目的こそ、「ジーン軍に対しての和平交渉」と言う堅いものではあったが、遠征隊のほとんどは、それよりももっと純粋な心持ちで、この任務に当たっていた。
「おーい、ロウのおっちゃーん」
「おう、なんだ?」
「魚釣ったんだけどさー、これ食えるヤツ?」
「ん? 見せてみ」
兵士たちが釣ってきた魚を確認し、ロウはにっかりと笑って返す。
「全部食えるぜ。しかも高級魚ばっかじゃねーか。ノースポートで売ったら、3千クラムは稼げる」
「マジか!」
「うへへ、晩メシ楽しみ……」
一様に顔をほころばせる兵士たちをよそに、ロウも魚籠の中を眺め、感心した声を漏らしている。
「しっかしマジで高級魚ばっかだな。
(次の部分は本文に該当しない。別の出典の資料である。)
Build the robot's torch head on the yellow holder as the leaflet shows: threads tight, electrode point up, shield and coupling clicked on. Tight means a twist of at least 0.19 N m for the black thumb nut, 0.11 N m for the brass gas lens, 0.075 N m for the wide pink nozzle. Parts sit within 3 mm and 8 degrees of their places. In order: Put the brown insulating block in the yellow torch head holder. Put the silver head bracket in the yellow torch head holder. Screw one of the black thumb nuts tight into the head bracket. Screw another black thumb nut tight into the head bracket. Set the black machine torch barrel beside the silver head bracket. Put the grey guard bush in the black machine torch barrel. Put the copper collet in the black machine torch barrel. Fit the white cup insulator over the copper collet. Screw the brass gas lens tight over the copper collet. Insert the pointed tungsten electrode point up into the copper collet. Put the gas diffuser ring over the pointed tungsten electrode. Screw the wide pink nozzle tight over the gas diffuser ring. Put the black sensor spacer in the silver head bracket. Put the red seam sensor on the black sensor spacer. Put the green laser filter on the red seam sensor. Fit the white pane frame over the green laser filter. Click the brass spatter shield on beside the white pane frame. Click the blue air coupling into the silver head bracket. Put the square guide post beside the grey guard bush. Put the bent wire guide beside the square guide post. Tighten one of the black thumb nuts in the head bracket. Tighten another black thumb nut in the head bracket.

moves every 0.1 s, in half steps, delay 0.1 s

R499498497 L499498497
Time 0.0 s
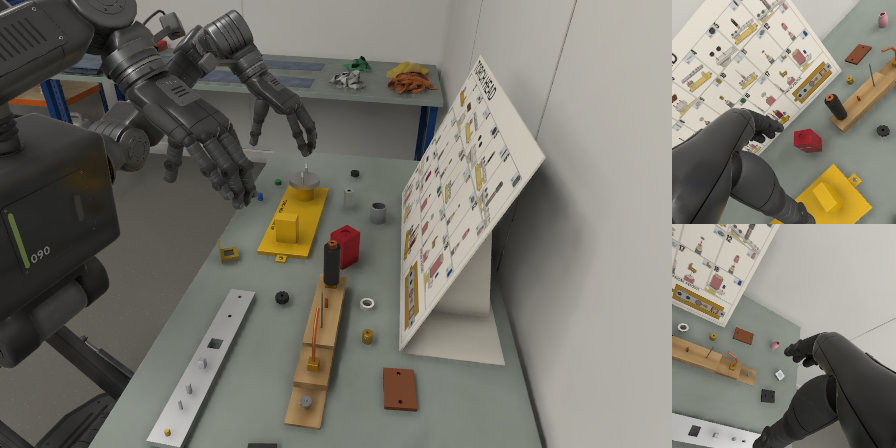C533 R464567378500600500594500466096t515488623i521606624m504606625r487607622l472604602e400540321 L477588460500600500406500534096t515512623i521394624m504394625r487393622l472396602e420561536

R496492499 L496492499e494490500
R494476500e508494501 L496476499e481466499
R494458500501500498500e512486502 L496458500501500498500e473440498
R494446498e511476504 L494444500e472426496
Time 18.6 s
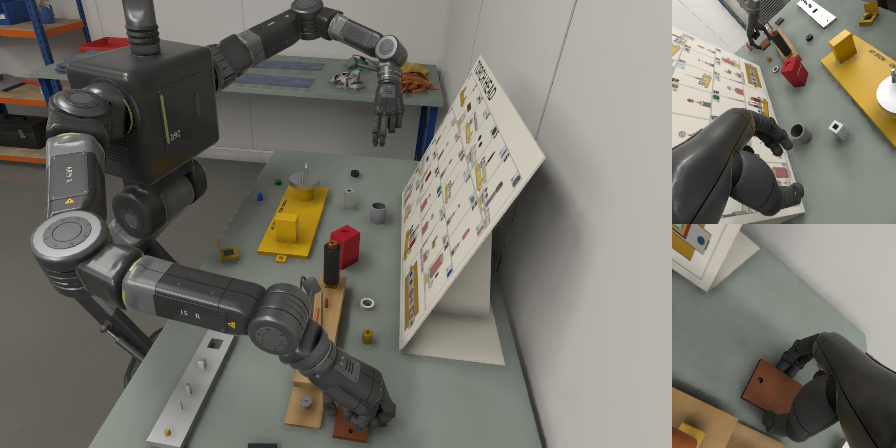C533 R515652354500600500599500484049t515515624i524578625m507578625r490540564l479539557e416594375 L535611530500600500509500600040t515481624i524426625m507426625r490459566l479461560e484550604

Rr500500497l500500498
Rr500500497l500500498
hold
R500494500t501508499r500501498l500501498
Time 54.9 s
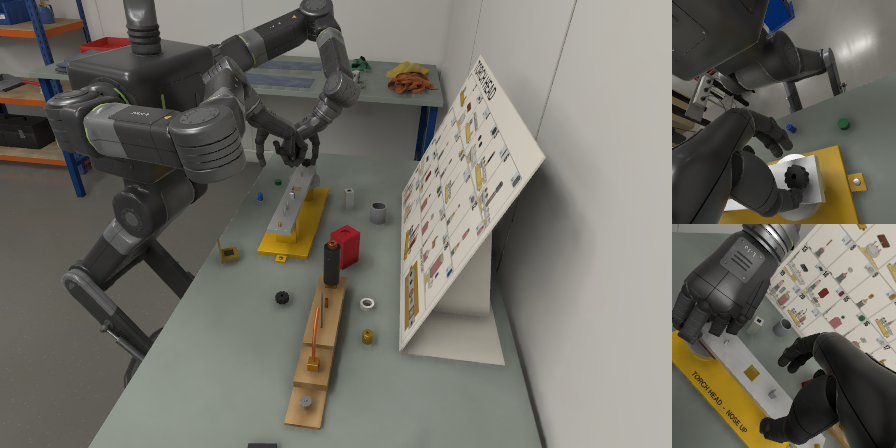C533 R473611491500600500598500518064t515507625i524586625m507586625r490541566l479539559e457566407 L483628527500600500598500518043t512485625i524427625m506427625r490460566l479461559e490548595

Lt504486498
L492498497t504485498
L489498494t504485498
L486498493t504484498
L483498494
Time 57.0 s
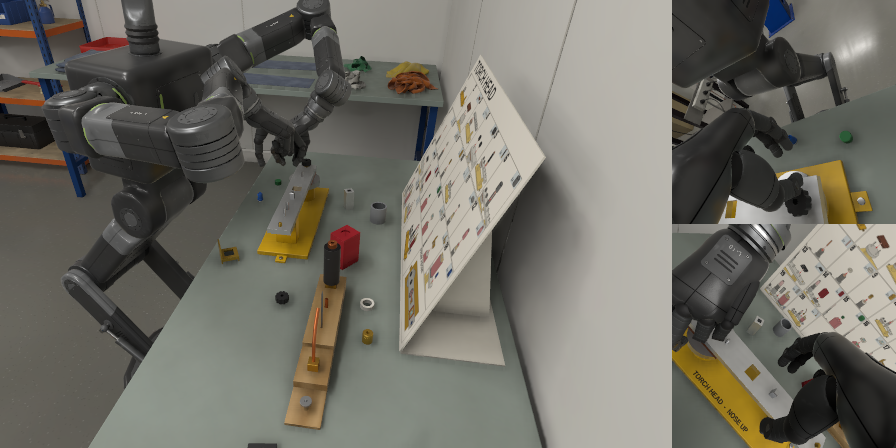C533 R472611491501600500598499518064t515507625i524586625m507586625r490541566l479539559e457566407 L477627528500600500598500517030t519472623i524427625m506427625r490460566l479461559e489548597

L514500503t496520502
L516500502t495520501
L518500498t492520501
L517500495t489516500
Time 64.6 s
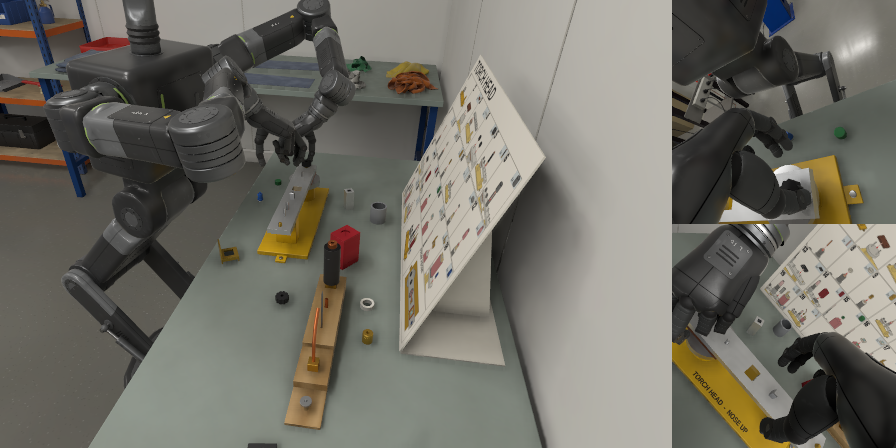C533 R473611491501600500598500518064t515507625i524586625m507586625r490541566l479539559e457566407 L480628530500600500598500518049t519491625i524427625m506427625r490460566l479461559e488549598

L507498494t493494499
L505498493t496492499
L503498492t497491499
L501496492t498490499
もっと早くこの島知ってりゃ、マジで荒稼ぎできたな」
こんな風に――「ゼロの世界」に住まう人間にとっての――前人未到の新天地を目指すこと自体に、兵士の誰もが心躍らせ、浮かれていた。
とは言え、そうでない者も若干名ながら存在することも、大人数が集まる組織の宿命・必然である。
(……けっ)
浜辺で騒ぐ者たちを侮蔑(ぶべつ)の眼差しで見下ろしながら、シェロは測量用の竿を握りしめていた。
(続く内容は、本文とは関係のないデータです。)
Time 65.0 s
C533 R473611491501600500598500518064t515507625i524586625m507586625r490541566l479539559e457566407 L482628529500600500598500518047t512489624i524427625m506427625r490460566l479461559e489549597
(遊び気分かよ。なんならこの後、浜辺で楽しくお遊戯会でもするか? クソ共め)
と、遠くで測量器ごしに眺めてきていたハンから、咎める声が飛んで来る。
「シェロ、傾いてる。直してくれ」
「っと、……はーい、すんませーん」
竿の傾きを直しつつ、シェロは離れたハンをにらみつける。
(ま、この距離なら俺がどんな顔してるかなんて、分かりゃしないだろ)
竿が垂直になったことを確認し、シェロはもう一度、浜辺に視線を落とす。
(……ん? もう夕方なのか?)
波打ち際にいる兵士たちの影が大分長くなっていることに気付き、シェロはハンに声をかける。
「尉官、今何時スか?」
「うん? そうだな、大体3時ってところ、……うん?」
ハンが水平線に沈もうとしている太陽を見て、首をかしげる。
「……ふむ」
太陽と反対方向に出ていた星を眺め、手帳を取り出し、何かを書き付けて、ハンはシェロに向き直る。
「クロスセントラルであれば、3時過ぎくらいだろう。星の位置から考えれば、それで間違い無いはずだ。
だが確かに、日暮れが随分早い。思ったより俺たちは、北上してるらしい」
「みたいっスね」
「暦の上じゃ2月の半ばだし、これから暖かくなるだろうと考えていたが、ノースポートからここまで進んだだけでこんなに日照時間が短くなるとしたら、もしかしたら進軍につれ、予想以上に寒くなってくるかも知れないな。
一応、防寒対策をしておいた方がいいだろう」
「そっスね」
短い会話を交わす間にハンは計測を終えたらしく、測量器を抱えながら、シェロのところにやって来た。
それを確認し、シェロは竿を引き抜く。
「じゃ、次のポイントに竿、立てて来ますね」
「ああ」
別の場所で同じように竿を構えるビートにハンが視線を移したところで、シェロは彼に背を向けたまま、毒づいていた。
(別にいーだろーが……もう、こんなの。
俺たちはもう、せせこましく山奥やら海岸をうろつくような仕事する身じゃねーだろっつの。いつまでこんなみみっちいことやってんだよ?)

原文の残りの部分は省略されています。